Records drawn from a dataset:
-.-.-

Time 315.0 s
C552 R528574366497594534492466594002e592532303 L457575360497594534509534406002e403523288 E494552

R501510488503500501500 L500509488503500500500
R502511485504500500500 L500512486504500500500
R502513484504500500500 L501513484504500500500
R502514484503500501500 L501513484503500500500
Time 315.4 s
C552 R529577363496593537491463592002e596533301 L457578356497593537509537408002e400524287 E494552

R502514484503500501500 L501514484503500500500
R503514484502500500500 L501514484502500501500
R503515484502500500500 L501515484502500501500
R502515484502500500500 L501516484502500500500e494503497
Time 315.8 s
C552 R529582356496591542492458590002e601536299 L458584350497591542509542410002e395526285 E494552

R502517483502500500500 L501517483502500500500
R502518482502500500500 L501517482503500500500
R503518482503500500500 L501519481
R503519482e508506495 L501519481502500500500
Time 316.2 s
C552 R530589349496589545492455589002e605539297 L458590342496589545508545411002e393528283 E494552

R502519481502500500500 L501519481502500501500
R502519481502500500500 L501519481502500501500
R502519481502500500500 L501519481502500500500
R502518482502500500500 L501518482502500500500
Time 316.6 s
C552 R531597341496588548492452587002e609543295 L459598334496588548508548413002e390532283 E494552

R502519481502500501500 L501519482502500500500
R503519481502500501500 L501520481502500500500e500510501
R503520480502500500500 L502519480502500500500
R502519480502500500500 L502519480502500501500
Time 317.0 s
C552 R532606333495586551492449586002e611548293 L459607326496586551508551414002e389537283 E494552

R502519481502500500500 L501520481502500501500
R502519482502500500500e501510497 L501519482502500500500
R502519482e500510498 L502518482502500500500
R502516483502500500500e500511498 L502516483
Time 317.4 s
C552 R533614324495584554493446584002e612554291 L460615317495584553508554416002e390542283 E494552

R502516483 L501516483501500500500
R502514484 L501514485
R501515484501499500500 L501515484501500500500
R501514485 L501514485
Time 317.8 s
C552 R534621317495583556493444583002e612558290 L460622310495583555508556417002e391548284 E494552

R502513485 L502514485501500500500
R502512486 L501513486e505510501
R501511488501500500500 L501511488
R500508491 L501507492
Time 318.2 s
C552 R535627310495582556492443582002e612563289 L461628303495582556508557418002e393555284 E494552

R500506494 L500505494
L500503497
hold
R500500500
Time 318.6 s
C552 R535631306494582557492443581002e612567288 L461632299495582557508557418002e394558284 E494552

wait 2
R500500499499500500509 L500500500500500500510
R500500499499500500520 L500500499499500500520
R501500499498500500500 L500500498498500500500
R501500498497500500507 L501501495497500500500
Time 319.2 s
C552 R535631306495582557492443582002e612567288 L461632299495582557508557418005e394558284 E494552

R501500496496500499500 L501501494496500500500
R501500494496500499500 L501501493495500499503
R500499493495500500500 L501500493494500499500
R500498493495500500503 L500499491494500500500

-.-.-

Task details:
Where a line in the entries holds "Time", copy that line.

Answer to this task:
Time 315.0 s
Time 315.4 s
Time 315.8 s
Time 316.2 s
Time 316.6 s
Time 317.0 s
Time 317.4 s
Time 317.8 s
Time 318.2 s
Time 318.6 s
Time 319.2 s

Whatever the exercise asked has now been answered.